Peer-Reviewed Study Shows Lockdowns Do Not Work
January 20, 2021
A new peer-reviewed study shows that lockdowns are not effective in stopping covid spread, and that stay-at-home orders may facilitate transmission.
A brand new study by Stanford University, peer-reviewed and accepted for publication, questioning the effectiveness of lockdowns and stay-at-home orders in preventing the covid spread, shows that they do not work. The paper, – entitled, “Assessing Mandatory Stay-at-Home and Business Closure Effects on the Spread of covid-19” and published in the “European Journal of Clinical Investigation” – found no evidence to support that stay-at-home orders affecting people’s lives and economies are effective.
Study found that extreme measures taken to force everyone to stay home and for businesses to close – which it calls “Non-Pharmaceutical Interventions” or NPIs – were not effective in any country in stopping the spread of covid-19, and that may even facilitate covid transmission. “Given the consequences of these policies,” authors write, “it is important to assess their effects.
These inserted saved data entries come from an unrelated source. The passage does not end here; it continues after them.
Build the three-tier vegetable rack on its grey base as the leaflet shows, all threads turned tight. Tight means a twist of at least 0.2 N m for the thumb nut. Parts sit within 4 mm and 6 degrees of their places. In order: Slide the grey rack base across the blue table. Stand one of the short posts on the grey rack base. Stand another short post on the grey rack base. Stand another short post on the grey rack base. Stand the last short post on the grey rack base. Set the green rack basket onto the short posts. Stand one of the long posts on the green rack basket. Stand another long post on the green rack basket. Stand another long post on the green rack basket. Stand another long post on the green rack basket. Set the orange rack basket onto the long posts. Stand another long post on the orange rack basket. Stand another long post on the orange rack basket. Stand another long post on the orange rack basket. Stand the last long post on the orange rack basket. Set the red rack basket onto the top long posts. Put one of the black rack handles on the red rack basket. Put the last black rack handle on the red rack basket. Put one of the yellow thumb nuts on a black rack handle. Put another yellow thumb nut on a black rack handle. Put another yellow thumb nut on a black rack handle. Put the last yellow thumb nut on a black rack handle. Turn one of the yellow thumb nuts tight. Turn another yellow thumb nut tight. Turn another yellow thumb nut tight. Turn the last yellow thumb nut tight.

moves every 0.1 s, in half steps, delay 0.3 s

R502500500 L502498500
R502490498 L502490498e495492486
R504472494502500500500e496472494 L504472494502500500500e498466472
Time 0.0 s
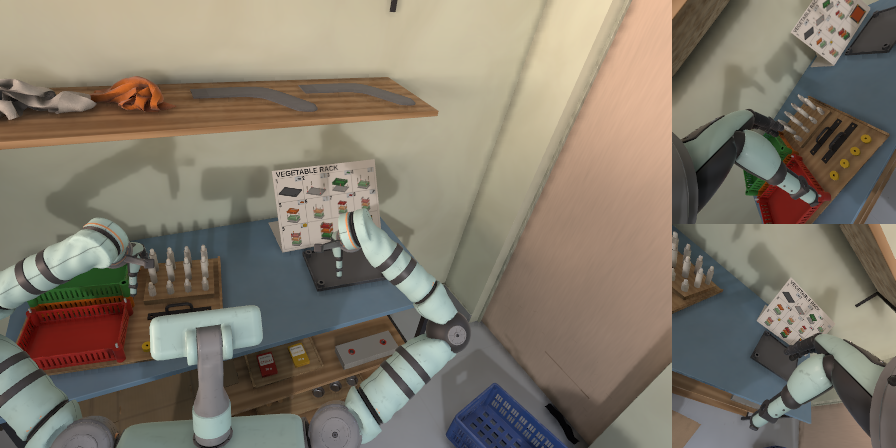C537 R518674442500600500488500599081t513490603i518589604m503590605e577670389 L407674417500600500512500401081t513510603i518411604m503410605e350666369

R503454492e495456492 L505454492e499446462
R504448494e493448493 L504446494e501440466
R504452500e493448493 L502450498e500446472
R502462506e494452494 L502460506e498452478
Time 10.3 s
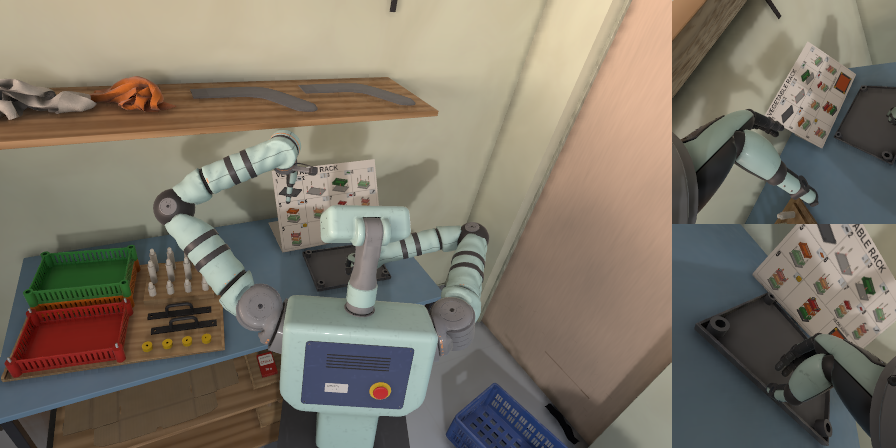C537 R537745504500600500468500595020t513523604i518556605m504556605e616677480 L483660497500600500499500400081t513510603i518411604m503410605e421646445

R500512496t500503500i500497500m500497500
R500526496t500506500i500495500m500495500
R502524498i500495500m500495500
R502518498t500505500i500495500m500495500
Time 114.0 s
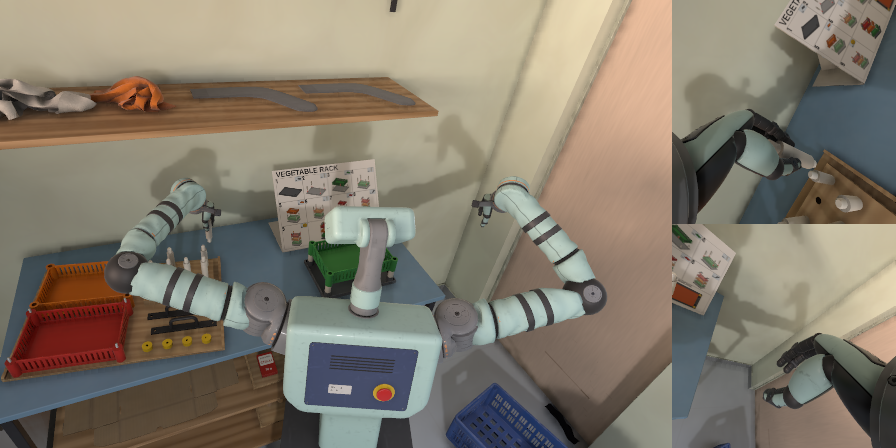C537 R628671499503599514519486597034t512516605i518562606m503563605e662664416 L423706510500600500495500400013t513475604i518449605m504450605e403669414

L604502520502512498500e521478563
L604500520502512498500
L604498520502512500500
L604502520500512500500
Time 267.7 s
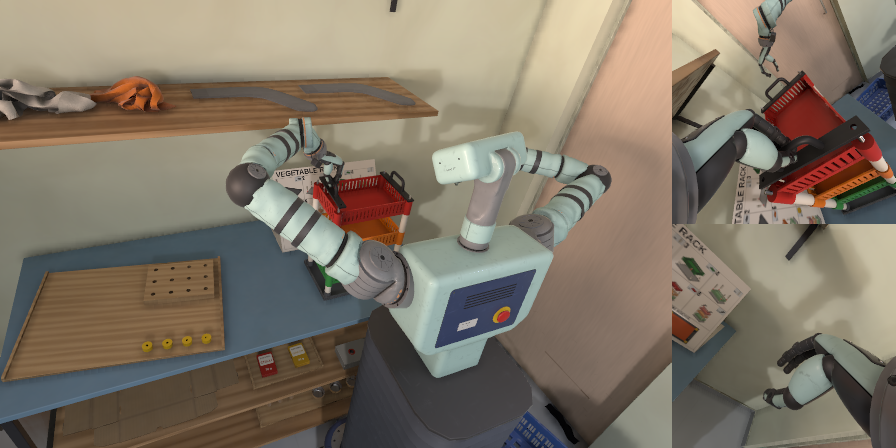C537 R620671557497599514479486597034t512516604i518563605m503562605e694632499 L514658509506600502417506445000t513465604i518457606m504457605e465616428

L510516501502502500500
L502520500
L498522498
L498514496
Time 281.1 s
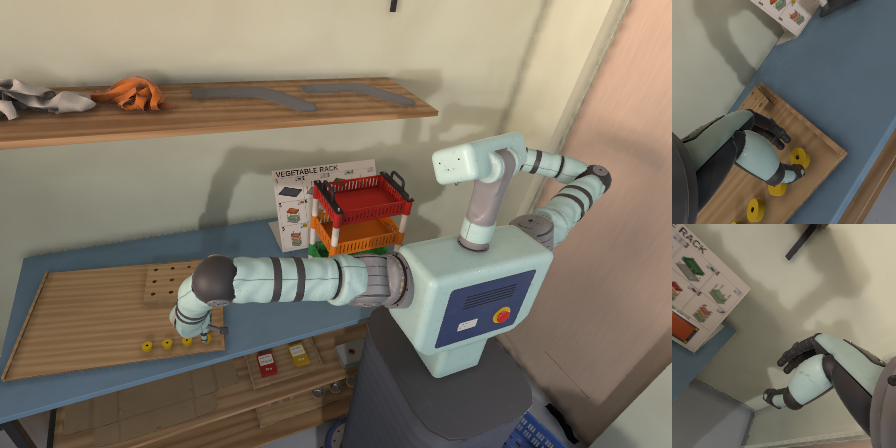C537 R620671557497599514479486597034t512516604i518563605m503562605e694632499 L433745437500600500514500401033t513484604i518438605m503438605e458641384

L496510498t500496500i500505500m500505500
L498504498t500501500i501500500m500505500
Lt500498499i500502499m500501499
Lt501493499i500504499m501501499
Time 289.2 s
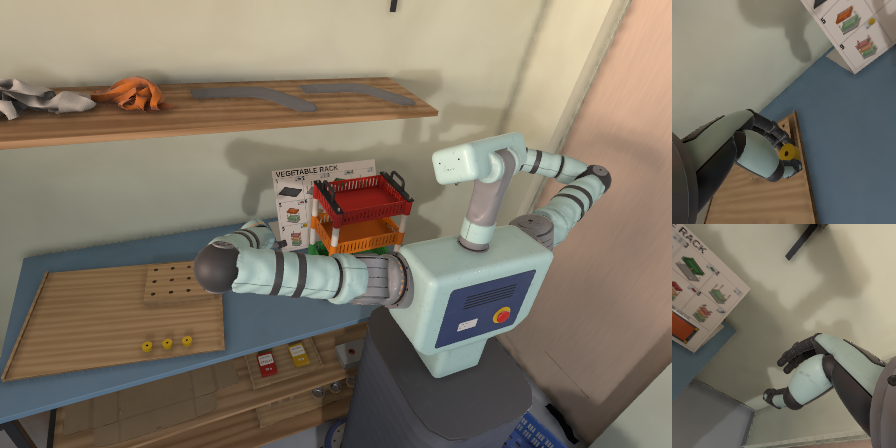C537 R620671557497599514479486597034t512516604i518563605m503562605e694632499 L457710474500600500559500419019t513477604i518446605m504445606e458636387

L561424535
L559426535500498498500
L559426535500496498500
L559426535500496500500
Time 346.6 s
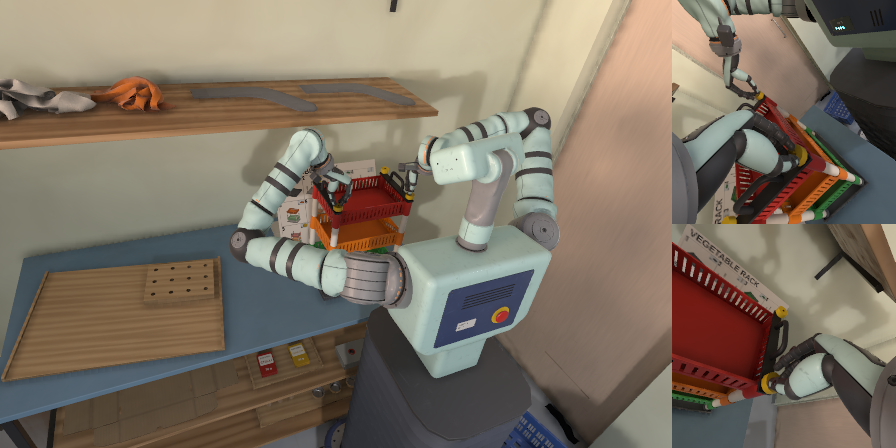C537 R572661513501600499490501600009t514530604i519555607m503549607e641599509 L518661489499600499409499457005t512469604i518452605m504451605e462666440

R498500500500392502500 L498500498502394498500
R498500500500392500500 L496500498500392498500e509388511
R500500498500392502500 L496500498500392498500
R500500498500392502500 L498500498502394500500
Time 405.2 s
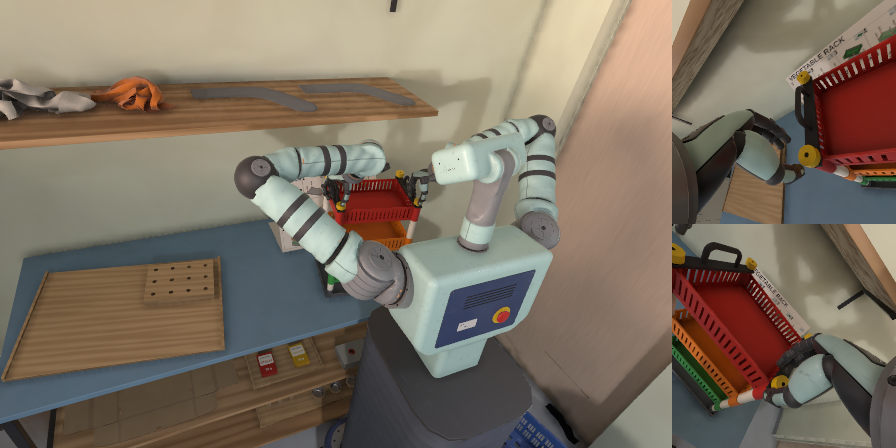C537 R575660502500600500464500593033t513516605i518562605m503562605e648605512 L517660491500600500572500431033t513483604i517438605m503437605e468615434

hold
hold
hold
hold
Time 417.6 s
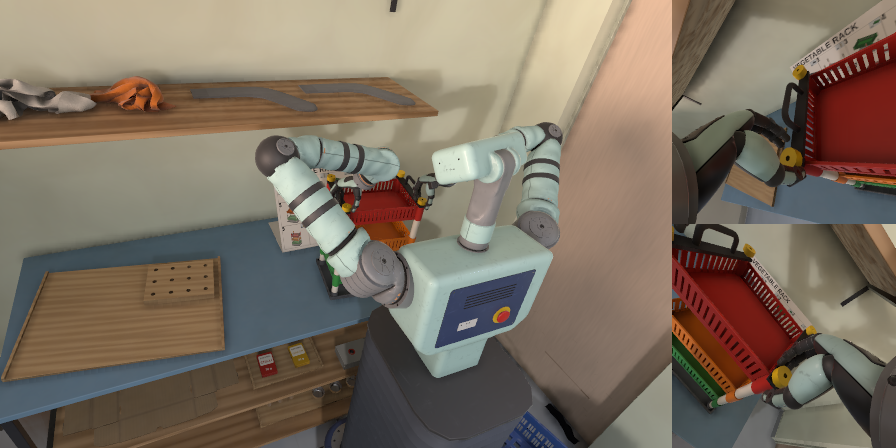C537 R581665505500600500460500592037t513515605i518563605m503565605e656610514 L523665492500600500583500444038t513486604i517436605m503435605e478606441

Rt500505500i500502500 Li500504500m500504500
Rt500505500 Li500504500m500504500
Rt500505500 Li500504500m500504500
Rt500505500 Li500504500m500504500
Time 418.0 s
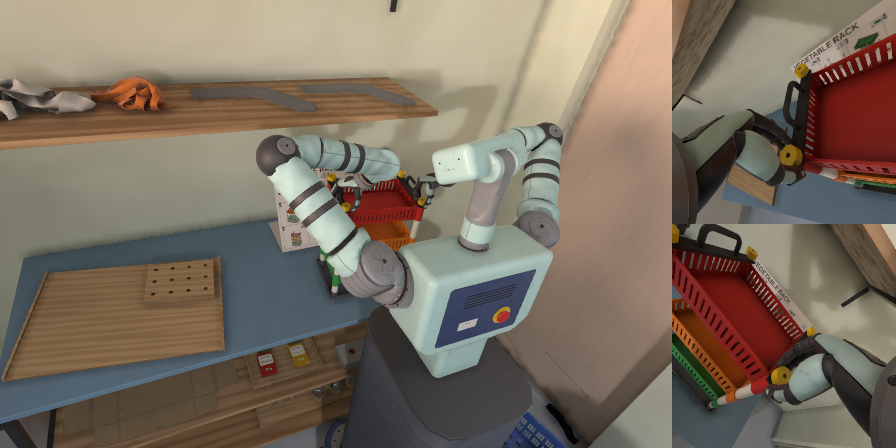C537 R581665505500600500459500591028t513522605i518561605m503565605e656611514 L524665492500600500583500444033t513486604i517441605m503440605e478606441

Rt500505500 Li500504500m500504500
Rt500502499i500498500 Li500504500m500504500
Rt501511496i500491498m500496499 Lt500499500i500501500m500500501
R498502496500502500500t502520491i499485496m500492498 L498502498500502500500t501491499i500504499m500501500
We evaluate the effects on epidemic case growth of more restrictive NPIs (mrNPIs), above and beyond those of less restrictive NPIs (lrNPIs).” … “We first estimate covid-19 case growth in relation to any NPI implementation in subnational regions of 10 countries: England, France, Germany, Iran, Italy, Netherlands, Spain, South Korea, Sweden, and the US. … We use case growth in Sweden and South Korea, two countries that did not implement mandatory stay-at-home and business closures, as comparison countries for the other 8 countries (16 total comparisons).”
Study continues: “We do not question the role of all public health interventions, or of coordinated communications about the epidemic, but we fail to find an additional benefit of stay-at-home orders and business closures. The data cannot fully exclude the possibility of some benefits.However, even if they exist, these benefits may not match the numerous harms of these aggressive measures. More targeted public health interventions that more effectively reduce transmissions may be important for future epidemic control without the harms of highly restrictive measures.”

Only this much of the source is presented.